Wer Menschen dabei zugesehen hat, wie sie gegen das Sterben ankämpfen, vergisst diese Bilder nicht – nie. Vor etwas mehr als zweieinhalb Jahren bin ich für den WESER-KURIER an Bord des Seenotrettungsschiffes „Aquarius“ mitgefahren. Ich war Zuschauerin, als Frauen, Männer und Kinder in einem Schlauchboot kenterten, als sie panisch versuchten, nicht zu ertrinken und von freiwilligen Helfern gerettet wurden.
Vor wenigen Tagen habe ich ein ähnliches Szenario gesehen, aufgenommen von dem Aufklärungsflugzeug „Moonbird“ der Hilfsorganisation Sea-Watch. Wieder ein überfülltes Boot, wieder der Kampf um Leben und Tod.
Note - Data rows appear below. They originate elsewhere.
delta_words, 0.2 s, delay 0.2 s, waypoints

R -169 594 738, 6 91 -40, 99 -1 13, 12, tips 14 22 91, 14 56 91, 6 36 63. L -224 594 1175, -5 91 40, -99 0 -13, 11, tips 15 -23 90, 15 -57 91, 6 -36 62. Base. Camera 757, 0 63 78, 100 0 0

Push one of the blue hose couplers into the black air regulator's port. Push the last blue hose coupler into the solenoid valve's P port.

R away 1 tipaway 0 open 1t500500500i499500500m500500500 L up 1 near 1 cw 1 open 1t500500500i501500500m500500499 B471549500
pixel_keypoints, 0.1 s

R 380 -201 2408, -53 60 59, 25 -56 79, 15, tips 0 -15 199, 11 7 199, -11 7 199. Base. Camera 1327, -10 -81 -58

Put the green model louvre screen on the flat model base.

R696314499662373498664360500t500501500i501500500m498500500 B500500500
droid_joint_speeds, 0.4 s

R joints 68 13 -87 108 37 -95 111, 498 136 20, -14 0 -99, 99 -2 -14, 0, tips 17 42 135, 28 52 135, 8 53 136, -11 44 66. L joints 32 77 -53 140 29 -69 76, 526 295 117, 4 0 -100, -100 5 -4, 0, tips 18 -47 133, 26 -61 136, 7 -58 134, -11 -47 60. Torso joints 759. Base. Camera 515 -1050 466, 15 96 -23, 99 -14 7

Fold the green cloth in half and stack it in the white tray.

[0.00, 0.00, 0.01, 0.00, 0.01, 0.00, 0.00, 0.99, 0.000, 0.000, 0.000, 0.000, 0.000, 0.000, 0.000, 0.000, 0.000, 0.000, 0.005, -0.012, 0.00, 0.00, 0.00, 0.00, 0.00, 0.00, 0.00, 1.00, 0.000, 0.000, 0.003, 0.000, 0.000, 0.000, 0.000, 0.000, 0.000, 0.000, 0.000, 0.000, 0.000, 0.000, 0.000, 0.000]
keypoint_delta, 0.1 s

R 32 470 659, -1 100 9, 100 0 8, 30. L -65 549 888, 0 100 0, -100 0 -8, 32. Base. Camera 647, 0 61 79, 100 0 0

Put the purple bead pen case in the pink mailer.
Wieder das Risiko, für ein besseres Leben in Europa alles zu verlieren.
Diese Bilder sind wie ein grausames Déjà-vu. Immer und immer wieder in den vergangenen Monaten. Manchmal halte ich sie nicht aus, klicke sie schnell weg. Denn zu begreifen, dass es noch immer geschieht, ist nur schwer zu ertragen. Es stellt das Europa, in dem ich leben will, infrage und macht die Wut über diese unendliche Behäbigkeit der Staaten größer.
An der Tragik im Mittelmeer hat sich nichts verändert, seitdem ich dort war. Und doch ist so viel passiert. Angeblich sind die Kriminellen jetzt nicht mehr die Schlepper oder die Warlords in Libyen. Es sind diejenigen, die eigentlich nur helfen wollen. Denen es ausreicht, ein einziges Menschenleben vor dem Ertrinken zu retten und die nicht akzeptieren, jenen die Seenotrettung zu überlassen, die die Geflüchteten wieder in Lager zurückbringen, in denen ein menschenwürdiges Dasein nicht möglich ist. In ein Land, in dem der Bürgerkrieg tobt. Die einstigen Helden des Mittelmeers werden nun angeklagt, zu Geldstrafen verurteilt, festgesetzt. Und Deutschland schaut zu.
Im Zuge der Recherche zu dieser Serie heißt es aus Kreisen des Auswärtigen Amtes, die libysche Küstenwache solle weiter unterstützt und ausgebildet werden – gerade wegen der Kritik der vielen Organisationen, die die Praktiken der Libyer verurteilen. Was zudem fehle, seien noch immer geregelte Verteilungsmechanismen. Aber wie viele Menschenleben ist man bereit zu riskieren, bis die Zusammenarbeit und die Achtung der Menschenrechte auf dem Standard ist, auf dem er sein sollte? Die Antwort sollte leicht sein: keines!